Часть 3 из 22 В начало
Для доступа к библиотеке пройдите авторизацию
«Ну и зачем этому уроду такая красотка? Что она в нём нашла?»
«Деньги, господа! Только деньги, и ничего больше». Рыжий прямо сочился деньгами и властью.
«И зашли они в антикварную лавку явно не просто так. Сейчас она его раскрутит на дорогущую безделушку, которая ей совершенно не нужна».
– Что вам угодно, господа? – склонил голову в поклоне пожилой худощавый хозяин.
– У вас продаётся славянский шкаф? Данила Кириллович очень рекомендовал именно ваш шкаф. Нет, не надо закрывать магазин. Сколько стоит вот эта вещица? Отлично! Дорогая, тебе очень идёт. Сдачи не надо. Увидите нашего общего друга, кланяйтесь. Всего вам доброго.
Посылка передана и получена, а в посылке, помимо всего остального, две свежих фотографии на память от нового друга и двоюродного брата. Совсем свежие, они едва успели просохнуть.
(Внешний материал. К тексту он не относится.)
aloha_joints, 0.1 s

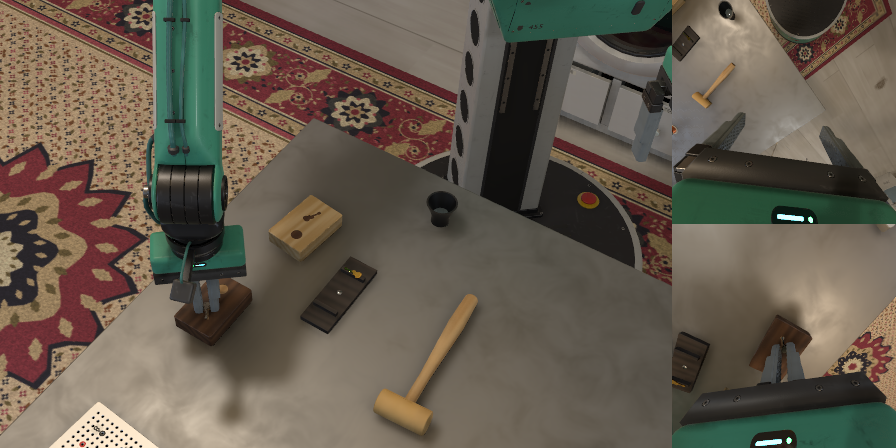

Старый опытный офицер просёк всё сразу. Ах да! Конечно же, владелец очень дорогой лавки, втюхавший весьма посредственную вещь за бешеные «бабки». Мне что, денег жалко? Группа поддержки ещё награбит. Круговорот «бабла» в природе. Очень пригодились жетоны СД, пару раз нас проверяли в городе. Прошло всё нормально. Мне даже говорить ничего не пришлось, «Фея» по-немецки говорит много лучше меня. Мне пришлось тренировать заикание, но и так акцент пробивался. Хорошо, что зимой мы с «Феей» разговаривали с врачами только на немецком языке, но ей знание языка далось много легче. «Фея» очень талантливой девочкой оказалась. Во всём.
– Ой, какой ветер! Дорогой, давай зайдём в кафе. Здесь совсем рядом.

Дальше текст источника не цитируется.